All these explanations are much more astonishing than the very performance of this story” - says Peter Lamont. “Who could replace sheep bone for a rope? And where did existed a wire, as thin as a hair, that could be crucified between two hills and withstand the weight of two people? All of them had, in fact, tried to clarify a mystery that never existed. Photos like the one Holmes depicted did not show an Indian rope, but something else entirely: keeping the balance on the long stalks of bamboo, which is still active in some parts of India and China. There the acrobat girds himself with a thick rope around his waist, and akimbo a long bamboo pole and elevate it. Along it, then, climbs another guy who, when he reaches the top, is standing on it for a few moments keeping his balance.”

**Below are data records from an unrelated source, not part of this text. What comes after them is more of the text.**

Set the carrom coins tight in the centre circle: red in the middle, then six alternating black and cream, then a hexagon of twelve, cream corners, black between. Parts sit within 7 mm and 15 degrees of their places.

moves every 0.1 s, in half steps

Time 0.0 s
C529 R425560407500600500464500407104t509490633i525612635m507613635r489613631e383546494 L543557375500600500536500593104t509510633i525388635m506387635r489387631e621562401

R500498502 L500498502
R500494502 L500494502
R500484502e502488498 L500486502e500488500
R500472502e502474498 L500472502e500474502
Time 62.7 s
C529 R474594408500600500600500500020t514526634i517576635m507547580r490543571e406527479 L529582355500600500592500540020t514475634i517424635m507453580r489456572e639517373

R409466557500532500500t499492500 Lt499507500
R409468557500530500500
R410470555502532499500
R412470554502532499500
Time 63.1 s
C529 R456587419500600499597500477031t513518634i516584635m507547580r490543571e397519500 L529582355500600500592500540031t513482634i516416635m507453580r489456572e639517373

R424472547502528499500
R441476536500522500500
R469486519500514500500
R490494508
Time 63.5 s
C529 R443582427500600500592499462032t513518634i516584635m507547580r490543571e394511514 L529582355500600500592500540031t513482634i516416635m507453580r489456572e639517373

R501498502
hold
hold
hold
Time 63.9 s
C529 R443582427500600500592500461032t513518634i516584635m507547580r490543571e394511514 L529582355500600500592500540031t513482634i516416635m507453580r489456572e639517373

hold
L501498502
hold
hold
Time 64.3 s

Because of this, Lamont was, as a researcher, interested in how did the various magician witnesses were able to substitute a regular game of balance with an incredible trick with Indian rope. Along with an English psychologist Richard Wiseman, he assumed that there is a connection between a sensationalism of a story and the time that elapsed between events and reports of it. In other words, the researchers started from the fact that telling of a witness becomes more astonishing as time goes on.

They gathered all attestations that they found in books, studies and newspaper articles: total 48 of them. They eliminated all recounting of hearsay, as well as documents which do not indicate year of the event or did not contain detailed descriptions. The remaining evidences - they counted 21 - were divided into five groups, according to the degree of sensationalism. Their conclusion, for the umpteenth time, confirmed the assumption of extreme unreliability of memory regarding the magic performances. Witnesses from the documents that they found had actually seen people standing on a pole, but as the years passed, they added to their description elements from what they had read or heard from stories. And, what a surprise: from the thirties and onwards there was no one who claimed that he saw the climbing a rope trick.

The real secret of the show with an Indian rope is in our head and there it withstands time. Our mind mixes real events we witnessed and legends we heard, creating in this way a compelling story. It never happened, but it is nevertheless convincing and exciting.

There is more ;)

In the late 19th and early 20th century the performance with the Indian rope has become so popular that some magicians began to consider it a threat to their profession. It seemed to them that the Indian illusionists were far more skilled than their colleagues from the West, and the most prominent among them started climbing to discover what the trick is. They even went to India to examine the gurus and fakirs, apparently without success. Then they tried to perform this trick in the theater, with weights that they themselves invented. Unfortunately, no one succeeded: one thing was to hear stories about this art, and completely other to try to perform it in an entirely different environment, such is the stage.

Because of this, for magicians the trick with Indian rope is even today "the greatest illusion ever conceived in the world," though never carried out. Nor it can be grasped, experts in this field say: it is like the Holy Grail in the magician’s world.